I turisti continuano – ahimè forse in numeri un po’ eccessivi – a calpestare il ponte di Rialto, mentre le star del cinema internazionale tornano finalmente al Lido. Regalano – almeno a chi la vive – una sorta di tregua che allontana ancora un po’ la fine dell’estate – non certo per le temperature sia chiaro. 

L’attesa spasmodica, ansiosa e gioiosa del giorno di festa è quasi meglio del giorno di festa in sé, che passa in fretta e quando la Laguna si trasforma nella capitale mondiale del Cinema ecco che il post summer blues si congela, allontanando l’immagine delle spiagge che si svuotano, le giornate che si accorciano e le vacanze che finiscono.

Per dieci giorni una giostra continua di scoop, red carpet, polemiche, rituali annessi darà del filo da torcere a stampa e maestranze dello spettacolo: ventuno i film in concorso – di cui cinque italiani – che possono ambire al Leone d’oro che sarà assegnato dalla giuria guidata da Isabelle Huppert. 

Cinque registe donne – di cui due italiane – su ventuno partecipanti, un incremento rispetto all’anno precedente, ma non ancora abbastanza. Le percentuali del resto rimangono impietose, la strada è ancora lunga.
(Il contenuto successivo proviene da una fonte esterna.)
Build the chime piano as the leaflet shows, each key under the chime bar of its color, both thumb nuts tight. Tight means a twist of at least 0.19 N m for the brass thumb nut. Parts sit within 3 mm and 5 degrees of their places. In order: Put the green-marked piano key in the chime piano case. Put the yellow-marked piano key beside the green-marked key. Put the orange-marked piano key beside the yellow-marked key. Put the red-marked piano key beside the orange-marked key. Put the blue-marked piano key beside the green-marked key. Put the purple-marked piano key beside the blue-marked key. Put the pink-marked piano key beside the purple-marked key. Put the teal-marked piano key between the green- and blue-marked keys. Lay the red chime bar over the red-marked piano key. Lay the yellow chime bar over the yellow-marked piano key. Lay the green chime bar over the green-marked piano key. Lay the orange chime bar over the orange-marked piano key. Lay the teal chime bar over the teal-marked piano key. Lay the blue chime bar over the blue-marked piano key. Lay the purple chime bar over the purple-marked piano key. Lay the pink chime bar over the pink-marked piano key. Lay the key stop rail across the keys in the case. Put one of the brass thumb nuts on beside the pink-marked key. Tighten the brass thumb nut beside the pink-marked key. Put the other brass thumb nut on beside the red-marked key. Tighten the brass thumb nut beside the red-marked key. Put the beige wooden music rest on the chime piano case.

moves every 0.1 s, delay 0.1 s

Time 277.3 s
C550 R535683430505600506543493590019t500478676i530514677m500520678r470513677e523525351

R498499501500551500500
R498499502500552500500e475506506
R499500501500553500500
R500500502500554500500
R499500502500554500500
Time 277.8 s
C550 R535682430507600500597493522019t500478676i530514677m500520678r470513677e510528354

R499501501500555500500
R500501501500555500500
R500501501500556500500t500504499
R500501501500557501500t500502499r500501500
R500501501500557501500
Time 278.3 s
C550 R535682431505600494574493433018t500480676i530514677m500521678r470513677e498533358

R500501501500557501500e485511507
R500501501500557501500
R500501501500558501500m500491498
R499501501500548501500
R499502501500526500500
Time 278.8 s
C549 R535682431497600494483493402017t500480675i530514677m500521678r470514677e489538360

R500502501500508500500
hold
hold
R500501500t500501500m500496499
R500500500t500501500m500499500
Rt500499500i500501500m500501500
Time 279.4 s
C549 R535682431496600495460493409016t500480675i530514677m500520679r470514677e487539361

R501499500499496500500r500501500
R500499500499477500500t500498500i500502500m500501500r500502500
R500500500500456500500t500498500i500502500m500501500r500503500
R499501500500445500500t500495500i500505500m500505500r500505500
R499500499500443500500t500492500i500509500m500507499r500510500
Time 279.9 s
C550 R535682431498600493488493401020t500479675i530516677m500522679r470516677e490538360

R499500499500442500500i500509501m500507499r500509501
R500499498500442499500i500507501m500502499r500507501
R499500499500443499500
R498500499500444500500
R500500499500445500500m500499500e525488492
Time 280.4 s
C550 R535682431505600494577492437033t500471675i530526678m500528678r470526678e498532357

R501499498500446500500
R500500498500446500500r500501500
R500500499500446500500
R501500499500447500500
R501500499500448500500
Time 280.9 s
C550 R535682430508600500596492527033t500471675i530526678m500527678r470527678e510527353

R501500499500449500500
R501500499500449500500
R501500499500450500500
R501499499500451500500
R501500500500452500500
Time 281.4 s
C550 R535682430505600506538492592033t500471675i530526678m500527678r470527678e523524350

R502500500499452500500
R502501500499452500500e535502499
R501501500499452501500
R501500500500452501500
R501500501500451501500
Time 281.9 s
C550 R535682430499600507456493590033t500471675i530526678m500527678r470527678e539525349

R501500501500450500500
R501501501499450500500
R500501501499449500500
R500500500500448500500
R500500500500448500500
Ci sono i biopic, si parlerà di diritto all’aborto e di dittatura, i temi trattati vanno dalla guerra, al lavoro, i diritti, le lotte delle donne, l’avanzata delle nuove destre – a livello internazionale – e l’ombra oscura di Trump. Verrà messa in scena la guerra, la disfatta e le sue conseguenze.

Ad aprire i battenti e con questi la Sala Darsena l’attesissimo Beetlejuice Beetlejuice, il sequel del già famoso horror-comedy diventato poi un cult, se non uno tra i film più noti di Tim Burton, che trentasei anni dopo riesce incredibilmente ad ammodernare un classico degli anni ’80.

Presentato in anteprima mondiale a Venezia, uscirà nelle sale italiane il 5 settembre distribuito da Warner Bros, la trama fa un salto temporale in avanti recuperando però ciò che aveva lasciato in sospeso dal passato e riporta in scena la Lydia Deetz di Winona Ryder, ora conduttrice di un programma televisivo sul paranormale chiamato Ghost House e madre dell’angosciata adolescente Astrid (Jenna Ortega). Quando suo padre, Charles, muore, tre generazioni di donne Deetz, compresa la matrigna di Lydia, Delia (Catherine O’Hara), tornano alla casa di Winter River per rendergli omaggio. 

Le figure femminili hanno grande centralità, oltre le donne Deetz, viene inserita nella trama il fantasma succhia-anime Delores (Monica Bellucci) ex sposa di Beetlejuice, da lui abbandonata sull’altare e barbaramente uccisa, e in un certo senso fanno da contralto ai personaggi maschili che sono perlopiù i “cattivi” della storia.

Lo “spiritello porcello” (Michael Keaton) ha ora un lavoro d’ufficio nel mondo sotterraneo, una burocrazia da incubo popolata da anime perse con al corredo una varietà di mutilazioni fantasiosamente raccapriccianti. Torna dalla morte – o meglio è ancora morto, ma comunque torna – quando Rory (Justin Theroux), il fidanzato approfittatore di Lydia Deetz, il cui chignon e i cui discorsi new age indicano immediatamente che è un tipo sbagliato, lo richiama quasi per sfida. A dargli la caccia il detective Willem Dafoe, un fantasma cyborg che incarna tutti i cliché dello sbirro americano anni ‘70 – occhiale a goccia specchiato compreso.

Tim Burton ha dichiarato in conferenza stampa che questo film l’ha fatto per sé stesso, in un momento in cui stava cercando di superare la disillusione per il mondo cinematografico. Tornare in apertura alla Mostra del Cinema è un grande incentivo, soprattutto di fronte a un cast che ha dimostrato di essere davvero affiatato. Il neo sta nella trama iper complessa che, nel mischiare il mondo dei vivi con quello dei morti, infarcisce la trama di ancora più cose (oltre che personaggi), dai vermi di sabbia che ricordano Dune, al treno per l’aldilà che richiamano i musical di Broadway, al grande albero solitario che richiama Le ali della libertà

Il risultato è comunque piacevole, ma senza aggiungere particolari novità alla bellissima trama del 1988, risultando un simpatico esercizio di nostalgia, quasi una gita nei vecchi luoghi di ritrovo; allo stesso tempo c’è un ritorno dei guizzi geniali del regista che crea una grande scatola di caos e presenta una sequenza di raccapriccianti e divertenti incisi che sono un classico della vecchia scuola di Burton.